Rientra nella natura umana acquisire informazioni anche in situazioni di normalità e pace, figuriamoci in una situazione di crisi. Tutti i cittadini fanno attività di intelligence. Pensiamo alla pianificazione di un viaggio per le vacanze: studio della località, costi da sostenere, difficoltà logistiche da superare, sanità del luogo, lingua, usi e costumi. Si inizia la ricerca, ci si documenta e magari si ascolta il parere e l'esperienza vissuta di qualcuno che è andato prima di noi.
Bene, tutto questo è "classificato" come una forma di intelligence casalinga.
Ecco quanto specifica il professor Francesco Sidoti nel suo libro "Sicurezza e intelligence", Ed. Libreria Colacchi, pag.16: "È assolutamente da evitare la confusione tra intelligence e spionaggio. Nella mia impostazione l'intelligence è molto diversa dallo spionaggio: lo spionaggio può essere sommariamente definito come un traffico di informazioni riservate; l'intelligence può essere sommariamente definita con l'attività di raccolta, valutazione e cura delle informazioni relative alla sicurezza".
Come si può ben vedere si tratta di due cose ben distinte e differenti, anche perché andare sul posto alla ricerca e trafficare informazioni utili a mettere in crisi o in difficoltà quel Paese è ben diverso dal trovare informazioni da fonti aperte.
Stabilita la differenza, si passa alla realtà dei fatti con una ottica emergenziale politico-militare.
La Russia è un grande Paese. Ha una organizzazione militare e intelligence di assoluta grandezza.
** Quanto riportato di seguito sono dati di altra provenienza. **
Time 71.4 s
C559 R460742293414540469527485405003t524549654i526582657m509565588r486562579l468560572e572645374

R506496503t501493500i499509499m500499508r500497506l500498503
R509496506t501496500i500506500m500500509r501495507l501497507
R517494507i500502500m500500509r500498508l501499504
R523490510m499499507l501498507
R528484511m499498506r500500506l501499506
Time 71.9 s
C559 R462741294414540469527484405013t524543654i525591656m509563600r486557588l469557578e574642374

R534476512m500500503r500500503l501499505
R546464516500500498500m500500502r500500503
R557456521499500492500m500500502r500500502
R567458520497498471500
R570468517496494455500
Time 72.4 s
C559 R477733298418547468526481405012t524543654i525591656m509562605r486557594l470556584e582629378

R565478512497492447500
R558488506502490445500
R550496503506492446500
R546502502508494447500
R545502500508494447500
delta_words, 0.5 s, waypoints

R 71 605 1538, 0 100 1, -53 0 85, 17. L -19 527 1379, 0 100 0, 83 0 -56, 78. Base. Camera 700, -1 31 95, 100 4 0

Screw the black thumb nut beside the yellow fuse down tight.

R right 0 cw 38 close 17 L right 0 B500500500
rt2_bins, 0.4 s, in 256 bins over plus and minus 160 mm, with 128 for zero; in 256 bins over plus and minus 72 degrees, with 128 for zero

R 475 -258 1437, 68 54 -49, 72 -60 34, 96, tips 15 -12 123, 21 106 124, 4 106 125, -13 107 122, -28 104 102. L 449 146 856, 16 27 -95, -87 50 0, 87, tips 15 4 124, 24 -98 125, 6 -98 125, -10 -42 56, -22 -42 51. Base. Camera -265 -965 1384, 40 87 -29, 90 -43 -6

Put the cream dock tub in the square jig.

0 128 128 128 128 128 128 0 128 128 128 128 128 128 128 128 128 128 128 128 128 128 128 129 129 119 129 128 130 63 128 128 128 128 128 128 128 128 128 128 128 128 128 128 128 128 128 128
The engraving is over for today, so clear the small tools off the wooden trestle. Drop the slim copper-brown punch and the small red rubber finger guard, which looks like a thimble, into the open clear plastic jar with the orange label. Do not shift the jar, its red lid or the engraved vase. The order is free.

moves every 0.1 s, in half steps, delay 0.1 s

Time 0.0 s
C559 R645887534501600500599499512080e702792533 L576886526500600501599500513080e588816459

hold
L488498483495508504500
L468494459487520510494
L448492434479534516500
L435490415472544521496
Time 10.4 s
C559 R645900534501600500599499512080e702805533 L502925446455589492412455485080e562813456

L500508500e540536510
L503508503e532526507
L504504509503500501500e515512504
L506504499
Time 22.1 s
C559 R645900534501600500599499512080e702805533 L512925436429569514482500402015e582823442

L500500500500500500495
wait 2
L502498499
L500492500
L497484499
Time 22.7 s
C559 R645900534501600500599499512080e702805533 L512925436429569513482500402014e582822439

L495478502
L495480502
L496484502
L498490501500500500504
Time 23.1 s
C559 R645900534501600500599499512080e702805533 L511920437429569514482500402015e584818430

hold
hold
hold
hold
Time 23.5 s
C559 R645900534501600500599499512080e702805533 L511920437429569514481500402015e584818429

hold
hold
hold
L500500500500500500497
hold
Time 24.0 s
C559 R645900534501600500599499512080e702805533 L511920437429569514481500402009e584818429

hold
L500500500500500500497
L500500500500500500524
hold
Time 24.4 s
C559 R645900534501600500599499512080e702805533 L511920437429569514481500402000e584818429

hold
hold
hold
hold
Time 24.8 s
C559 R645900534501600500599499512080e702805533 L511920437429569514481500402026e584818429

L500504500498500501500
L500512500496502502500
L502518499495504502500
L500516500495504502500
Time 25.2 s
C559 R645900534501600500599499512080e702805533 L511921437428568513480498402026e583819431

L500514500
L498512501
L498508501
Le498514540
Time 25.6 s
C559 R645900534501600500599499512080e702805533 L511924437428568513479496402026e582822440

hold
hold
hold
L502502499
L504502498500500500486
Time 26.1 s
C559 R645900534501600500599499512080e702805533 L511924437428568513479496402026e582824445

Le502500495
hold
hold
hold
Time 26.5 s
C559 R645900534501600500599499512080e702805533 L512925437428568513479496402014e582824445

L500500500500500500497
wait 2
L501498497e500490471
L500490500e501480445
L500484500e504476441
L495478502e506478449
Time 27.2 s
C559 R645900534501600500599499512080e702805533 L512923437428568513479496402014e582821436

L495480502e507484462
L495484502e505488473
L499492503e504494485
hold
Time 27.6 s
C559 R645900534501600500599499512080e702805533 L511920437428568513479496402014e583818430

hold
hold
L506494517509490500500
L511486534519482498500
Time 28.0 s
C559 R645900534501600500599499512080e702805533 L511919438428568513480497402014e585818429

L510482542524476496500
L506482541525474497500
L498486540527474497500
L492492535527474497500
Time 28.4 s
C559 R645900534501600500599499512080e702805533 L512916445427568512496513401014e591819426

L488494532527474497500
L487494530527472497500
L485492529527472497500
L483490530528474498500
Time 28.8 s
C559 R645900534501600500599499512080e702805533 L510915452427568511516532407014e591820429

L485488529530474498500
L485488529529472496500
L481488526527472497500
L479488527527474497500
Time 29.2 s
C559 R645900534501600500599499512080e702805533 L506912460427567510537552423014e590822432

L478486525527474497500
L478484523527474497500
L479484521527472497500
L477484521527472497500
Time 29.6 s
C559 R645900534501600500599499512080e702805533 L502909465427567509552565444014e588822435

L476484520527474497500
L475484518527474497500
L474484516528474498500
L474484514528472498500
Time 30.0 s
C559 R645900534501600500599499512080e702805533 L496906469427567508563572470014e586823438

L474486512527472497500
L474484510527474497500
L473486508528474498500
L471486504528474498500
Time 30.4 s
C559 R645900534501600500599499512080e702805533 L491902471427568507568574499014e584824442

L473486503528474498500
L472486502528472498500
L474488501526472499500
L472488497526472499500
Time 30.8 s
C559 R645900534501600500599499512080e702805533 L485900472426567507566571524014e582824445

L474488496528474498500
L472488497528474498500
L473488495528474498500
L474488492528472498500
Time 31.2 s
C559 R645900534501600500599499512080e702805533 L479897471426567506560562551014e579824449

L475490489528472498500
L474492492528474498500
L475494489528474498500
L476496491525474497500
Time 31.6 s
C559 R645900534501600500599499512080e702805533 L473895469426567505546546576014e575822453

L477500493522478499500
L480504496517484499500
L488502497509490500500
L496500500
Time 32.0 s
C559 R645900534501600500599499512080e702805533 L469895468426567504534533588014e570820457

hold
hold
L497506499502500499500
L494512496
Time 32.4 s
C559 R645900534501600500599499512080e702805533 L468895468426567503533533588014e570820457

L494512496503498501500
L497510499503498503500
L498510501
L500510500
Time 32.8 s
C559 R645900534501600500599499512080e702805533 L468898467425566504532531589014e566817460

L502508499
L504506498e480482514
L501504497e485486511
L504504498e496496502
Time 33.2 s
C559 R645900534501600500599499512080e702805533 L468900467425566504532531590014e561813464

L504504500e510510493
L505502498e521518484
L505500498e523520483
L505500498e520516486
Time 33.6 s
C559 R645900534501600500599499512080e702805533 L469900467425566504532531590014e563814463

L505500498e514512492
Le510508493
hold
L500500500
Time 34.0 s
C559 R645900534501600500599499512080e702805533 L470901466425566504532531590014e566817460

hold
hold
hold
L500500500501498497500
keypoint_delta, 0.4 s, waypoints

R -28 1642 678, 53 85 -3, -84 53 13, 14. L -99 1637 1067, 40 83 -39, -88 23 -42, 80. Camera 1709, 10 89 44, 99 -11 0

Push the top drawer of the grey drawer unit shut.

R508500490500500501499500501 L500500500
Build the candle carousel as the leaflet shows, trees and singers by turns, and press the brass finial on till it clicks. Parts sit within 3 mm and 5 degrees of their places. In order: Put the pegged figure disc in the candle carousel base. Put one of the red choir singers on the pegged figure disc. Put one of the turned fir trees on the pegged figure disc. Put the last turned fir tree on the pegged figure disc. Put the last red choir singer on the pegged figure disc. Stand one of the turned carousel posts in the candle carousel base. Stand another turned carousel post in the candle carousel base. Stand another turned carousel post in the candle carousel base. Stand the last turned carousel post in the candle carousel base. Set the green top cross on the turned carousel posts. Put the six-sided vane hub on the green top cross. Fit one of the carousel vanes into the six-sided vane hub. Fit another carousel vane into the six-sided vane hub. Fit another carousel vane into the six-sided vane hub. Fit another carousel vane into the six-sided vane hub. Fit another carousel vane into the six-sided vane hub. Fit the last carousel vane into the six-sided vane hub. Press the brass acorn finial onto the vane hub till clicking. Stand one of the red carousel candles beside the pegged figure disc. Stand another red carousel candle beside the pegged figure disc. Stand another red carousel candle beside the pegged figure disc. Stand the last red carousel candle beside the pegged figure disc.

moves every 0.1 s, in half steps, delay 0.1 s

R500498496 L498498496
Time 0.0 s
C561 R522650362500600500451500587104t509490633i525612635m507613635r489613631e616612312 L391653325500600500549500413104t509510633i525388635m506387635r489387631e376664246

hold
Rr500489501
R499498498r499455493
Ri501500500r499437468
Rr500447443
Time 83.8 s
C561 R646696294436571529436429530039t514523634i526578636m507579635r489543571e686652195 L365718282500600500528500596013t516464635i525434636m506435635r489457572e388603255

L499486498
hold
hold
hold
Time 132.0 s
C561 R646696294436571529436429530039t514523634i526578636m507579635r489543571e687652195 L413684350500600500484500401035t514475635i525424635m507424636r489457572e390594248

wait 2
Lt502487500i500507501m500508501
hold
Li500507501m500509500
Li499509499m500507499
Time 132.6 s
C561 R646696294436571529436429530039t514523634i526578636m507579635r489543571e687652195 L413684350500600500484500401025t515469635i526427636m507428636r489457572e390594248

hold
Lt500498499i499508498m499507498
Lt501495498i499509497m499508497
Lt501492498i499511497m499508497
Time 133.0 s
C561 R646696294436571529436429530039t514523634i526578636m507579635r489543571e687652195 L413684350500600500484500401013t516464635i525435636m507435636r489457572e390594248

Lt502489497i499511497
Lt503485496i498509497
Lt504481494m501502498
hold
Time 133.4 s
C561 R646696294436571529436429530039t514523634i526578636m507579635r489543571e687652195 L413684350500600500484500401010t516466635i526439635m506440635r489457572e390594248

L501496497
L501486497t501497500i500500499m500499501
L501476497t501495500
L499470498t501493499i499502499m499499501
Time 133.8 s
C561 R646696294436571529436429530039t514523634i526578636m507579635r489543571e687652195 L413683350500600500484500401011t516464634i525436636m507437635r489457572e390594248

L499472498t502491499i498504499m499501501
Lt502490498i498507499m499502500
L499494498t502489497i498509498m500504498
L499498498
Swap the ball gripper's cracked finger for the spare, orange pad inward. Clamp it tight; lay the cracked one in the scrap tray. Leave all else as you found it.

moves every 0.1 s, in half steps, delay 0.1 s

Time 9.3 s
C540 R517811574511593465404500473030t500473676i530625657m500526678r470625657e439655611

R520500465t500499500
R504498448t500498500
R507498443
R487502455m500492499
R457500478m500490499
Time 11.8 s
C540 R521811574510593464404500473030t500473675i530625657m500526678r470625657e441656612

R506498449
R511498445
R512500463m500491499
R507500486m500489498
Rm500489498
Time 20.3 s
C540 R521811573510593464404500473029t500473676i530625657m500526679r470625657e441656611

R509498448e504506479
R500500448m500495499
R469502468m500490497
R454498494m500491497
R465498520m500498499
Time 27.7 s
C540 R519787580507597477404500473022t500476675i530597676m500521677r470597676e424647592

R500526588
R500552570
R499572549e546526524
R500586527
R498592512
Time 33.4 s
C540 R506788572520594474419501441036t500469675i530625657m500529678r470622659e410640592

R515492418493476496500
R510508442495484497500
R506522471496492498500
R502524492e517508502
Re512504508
Tanto per dare un dato, anche se vecchio, per rendere l'idea della potenza, si pensi che nel periodo della Guerra Fredda "in Piazza Bereskovskij, a Mosca, c'era una struttura intelligence che svolgeva attività di I.R. (Information Retrieval) che acquisiva informazioni dalla lettura dei media. Vi lavoravano settemilacinquecento agenti". (Dizionario dello spionaggio, Alain Pujol, Longaresi, 1968, pag.91).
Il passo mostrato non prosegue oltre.